Ну, что, сука, добилась своего: выпестовала пролетарскую интеллигенцию – сплетников, завистников и сволочей. Вот они – профессора, распивающие пиво у ларьков и тут же на них мочащиеся или в лучшем случае в подъезде.

Готовые работать ни за что – за чечевичную похлебку, за награды, грамоты и должности. Позволяющие себе – единственная отрада – сделать чужую личную жизнь предметом уничтожения себе подобных.

А дальше что? Дальше они уже сами себя – «единогласно».

Поэтому различные собрания от политбюро до партячейки ЖЭКа становятся абсолютно одинаковыми по содержанию и репрессивным возможностям, и общее собрание коллектива больницы может закопать тебя и превратить в ничто с таким же успехом, как и пленум политбюро ЦК.

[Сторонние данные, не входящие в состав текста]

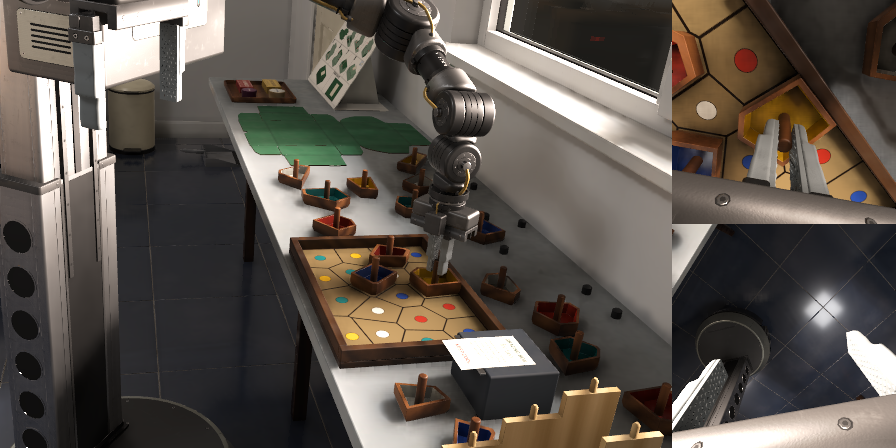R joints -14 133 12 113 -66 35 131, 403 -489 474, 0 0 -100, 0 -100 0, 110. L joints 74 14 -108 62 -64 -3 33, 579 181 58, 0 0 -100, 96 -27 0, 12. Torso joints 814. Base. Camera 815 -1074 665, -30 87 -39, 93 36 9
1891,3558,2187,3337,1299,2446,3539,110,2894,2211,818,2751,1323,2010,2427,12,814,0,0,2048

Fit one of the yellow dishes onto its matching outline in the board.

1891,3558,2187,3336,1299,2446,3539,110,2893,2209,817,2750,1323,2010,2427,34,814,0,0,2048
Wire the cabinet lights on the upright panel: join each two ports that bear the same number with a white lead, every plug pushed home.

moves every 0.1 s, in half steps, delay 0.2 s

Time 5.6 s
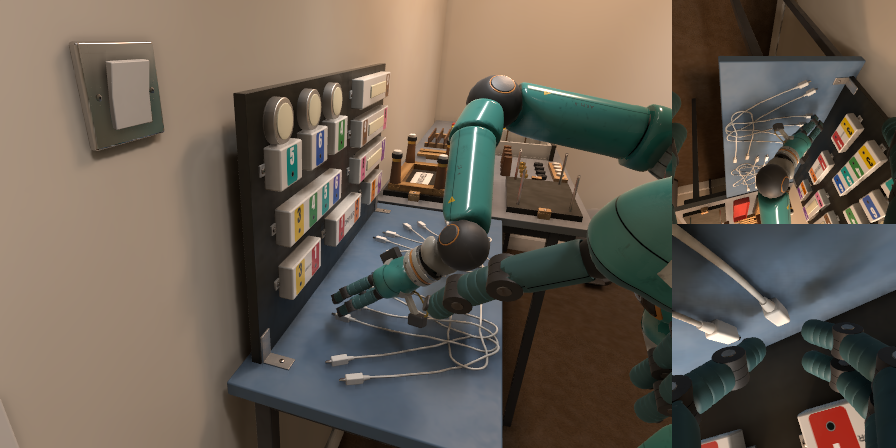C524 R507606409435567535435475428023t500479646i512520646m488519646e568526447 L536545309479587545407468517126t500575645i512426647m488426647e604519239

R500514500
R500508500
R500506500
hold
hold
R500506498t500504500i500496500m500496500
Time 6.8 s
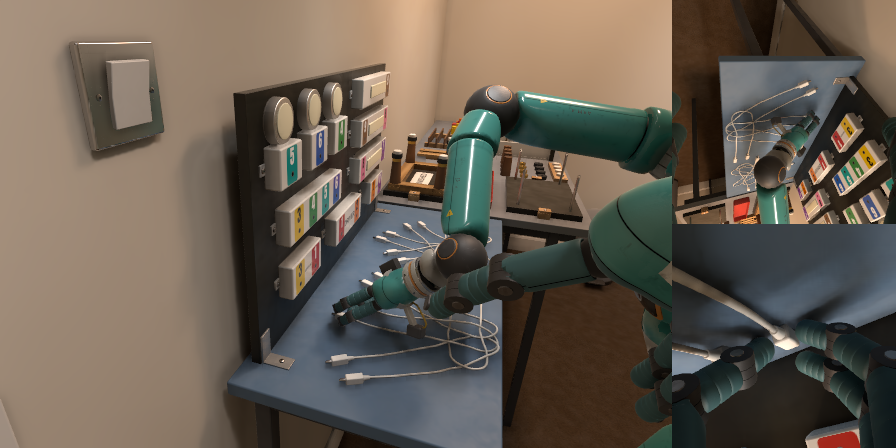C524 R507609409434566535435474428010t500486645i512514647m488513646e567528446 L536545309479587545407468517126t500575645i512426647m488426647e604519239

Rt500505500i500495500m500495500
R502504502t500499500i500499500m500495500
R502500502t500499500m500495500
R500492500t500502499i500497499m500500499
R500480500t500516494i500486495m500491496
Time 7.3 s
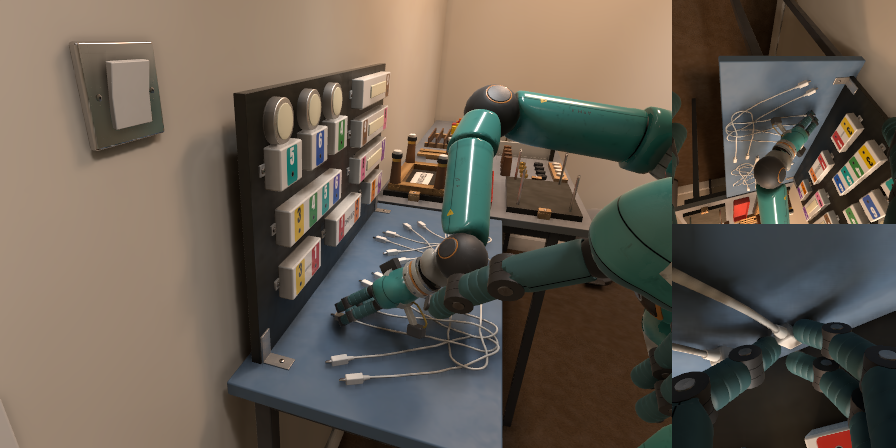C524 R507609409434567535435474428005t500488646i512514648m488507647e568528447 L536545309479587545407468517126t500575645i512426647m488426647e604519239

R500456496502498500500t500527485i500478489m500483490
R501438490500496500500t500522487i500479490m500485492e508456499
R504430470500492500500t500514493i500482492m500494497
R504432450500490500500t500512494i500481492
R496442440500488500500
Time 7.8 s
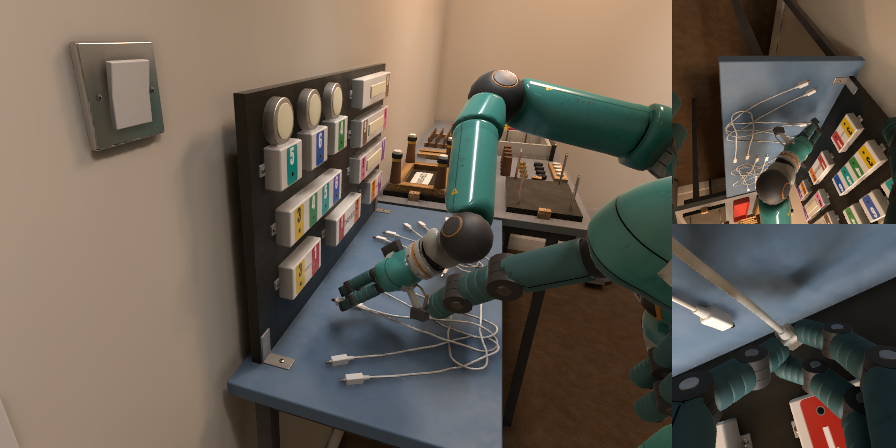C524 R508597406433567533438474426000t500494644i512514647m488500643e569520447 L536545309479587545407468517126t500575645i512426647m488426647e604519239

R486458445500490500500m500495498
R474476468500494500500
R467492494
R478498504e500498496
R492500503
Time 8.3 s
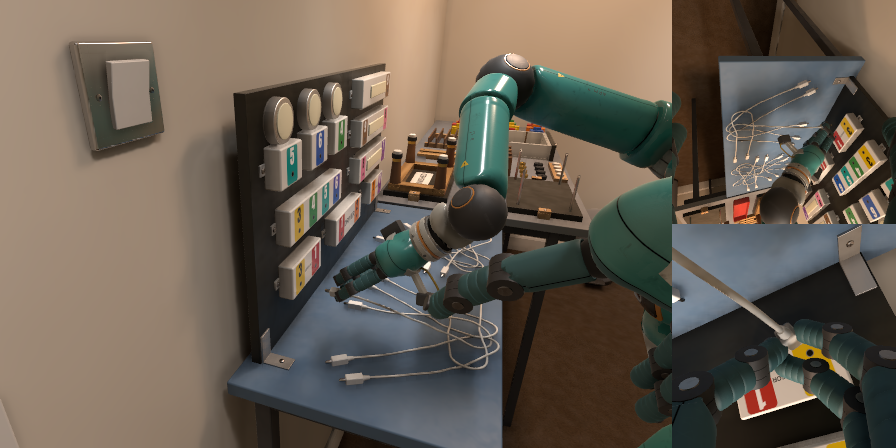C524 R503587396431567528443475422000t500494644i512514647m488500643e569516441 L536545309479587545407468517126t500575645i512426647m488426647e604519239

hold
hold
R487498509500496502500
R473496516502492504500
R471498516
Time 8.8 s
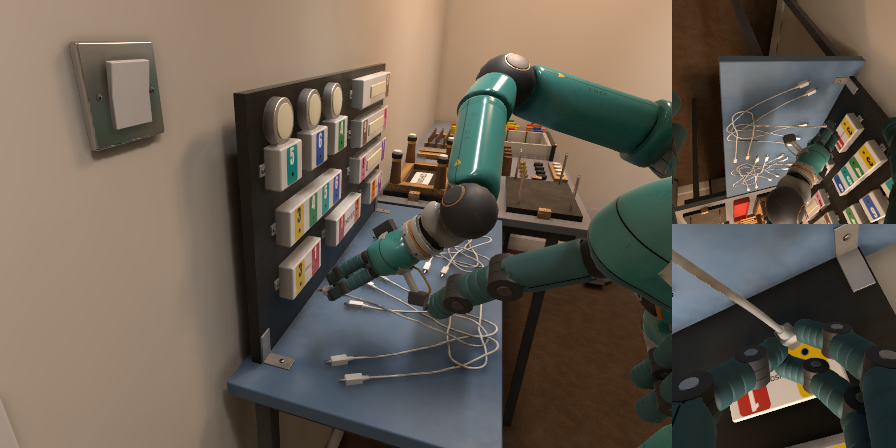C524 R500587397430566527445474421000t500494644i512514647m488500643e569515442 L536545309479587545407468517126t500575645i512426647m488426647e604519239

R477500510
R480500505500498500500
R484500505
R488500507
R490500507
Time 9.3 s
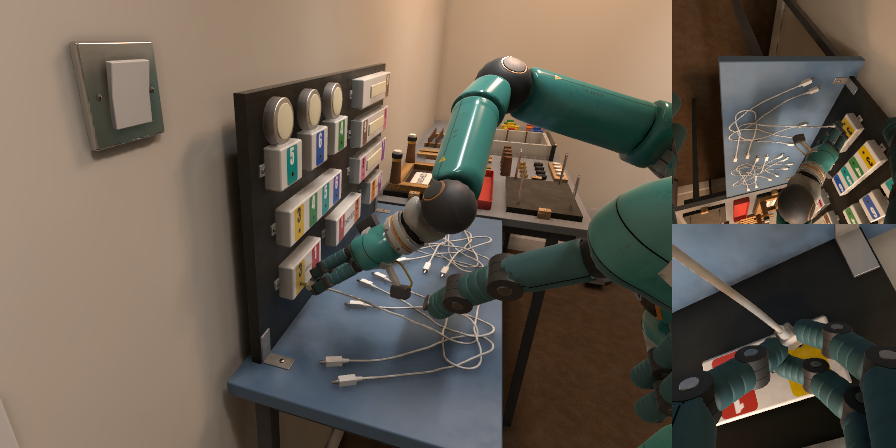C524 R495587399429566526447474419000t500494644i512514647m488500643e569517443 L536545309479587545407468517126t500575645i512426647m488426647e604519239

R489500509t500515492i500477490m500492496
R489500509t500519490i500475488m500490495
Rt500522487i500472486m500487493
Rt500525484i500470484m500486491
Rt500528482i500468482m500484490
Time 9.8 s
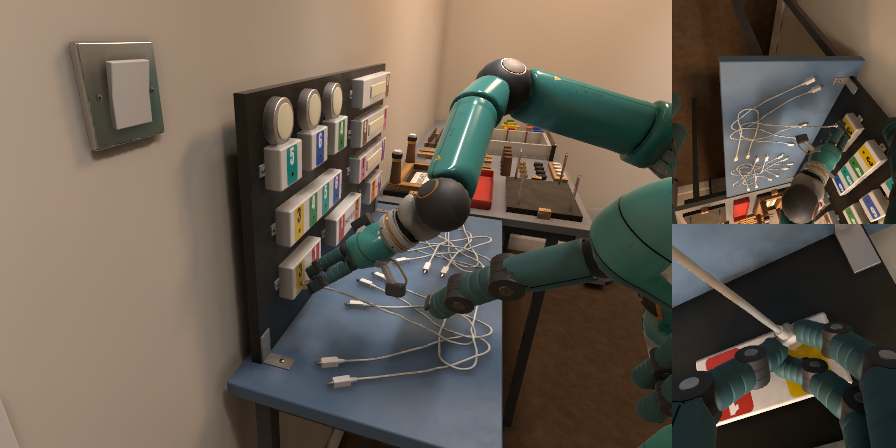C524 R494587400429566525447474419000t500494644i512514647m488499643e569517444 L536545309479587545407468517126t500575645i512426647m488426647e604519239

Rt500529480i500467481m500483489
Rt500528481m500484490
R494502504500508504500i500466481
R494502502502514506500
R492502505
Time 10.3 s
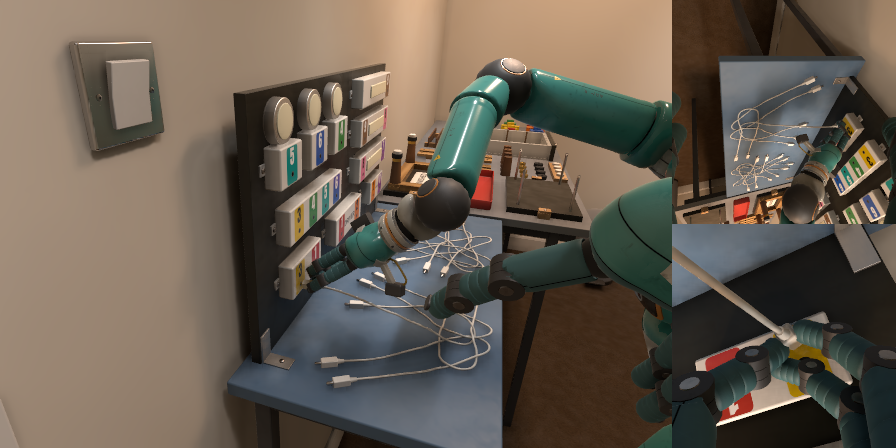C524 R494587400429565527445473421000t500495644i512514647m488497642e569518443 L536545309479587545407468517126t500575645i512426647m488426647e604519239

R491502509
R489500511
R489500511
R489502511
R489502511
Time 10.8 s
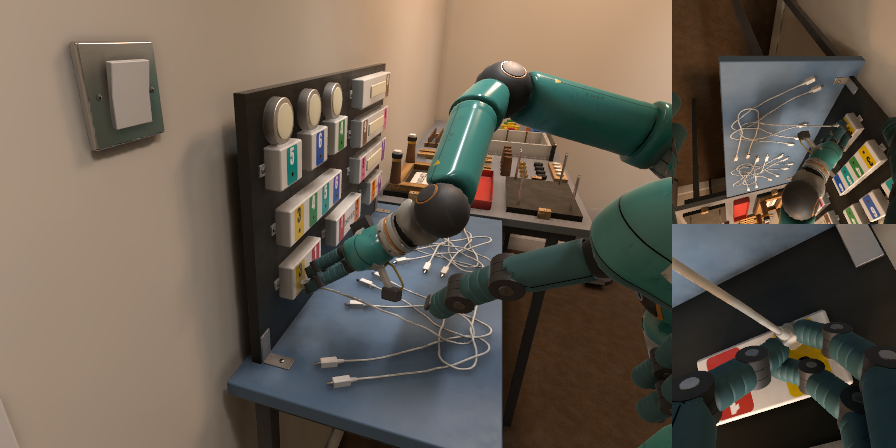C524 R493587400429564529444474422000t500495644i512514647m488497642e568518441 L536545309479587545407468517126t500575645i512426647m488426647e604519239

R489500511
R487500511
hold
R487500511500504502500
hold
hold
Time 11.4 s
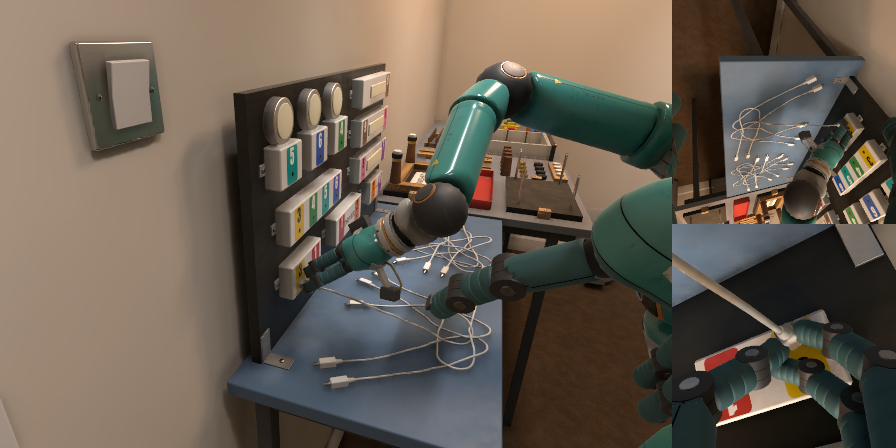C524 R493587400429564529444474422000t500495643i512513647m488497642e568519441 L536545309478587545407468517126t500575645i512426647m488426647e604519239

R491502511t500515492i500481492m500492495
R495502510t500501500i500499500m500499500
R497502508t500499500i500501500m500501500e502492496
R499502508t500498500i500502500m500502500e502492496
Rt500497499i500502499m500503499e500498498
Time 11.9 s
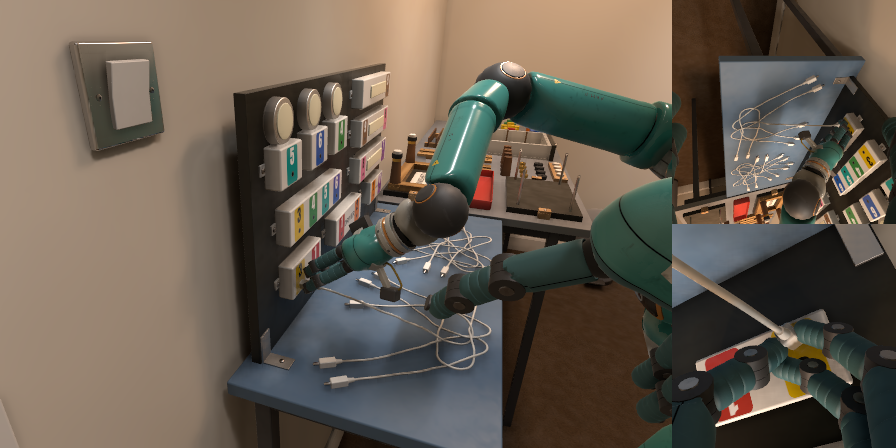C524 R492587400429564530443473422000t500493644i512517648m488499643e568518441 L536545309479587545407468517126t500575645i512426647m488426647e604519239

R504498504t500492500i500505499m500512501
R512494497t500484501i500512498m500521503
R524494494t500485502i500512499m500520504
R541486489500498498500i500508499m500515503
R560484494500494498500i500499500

И только ли власть тому причиной? А засранные туалеты в больницах, замоченные и загаженные лестницы? Обшарпанные дома, засыпанные мусором дворы, пьянь, валяющаяся на улицах в лужах собственной блевотины, – это тоже власть? Нет – это уже народ-«богоносец», которому на самом деле эта власть нравится.

Кончено! А то скоро на собрании коллектива больницы будут рассматривать мой член. Уж лучше я сам им его покажу. В переносном смысле. Пора валить. Уезжаю!

Интересно, что бы сказал тогда Заславский по поводу моего такого решения. И что он скажет сейчас по поводу любви, если я наконец расскажу ему о Юльке.

Я знаю, что он скажет. Он скажет: «Во, бля!»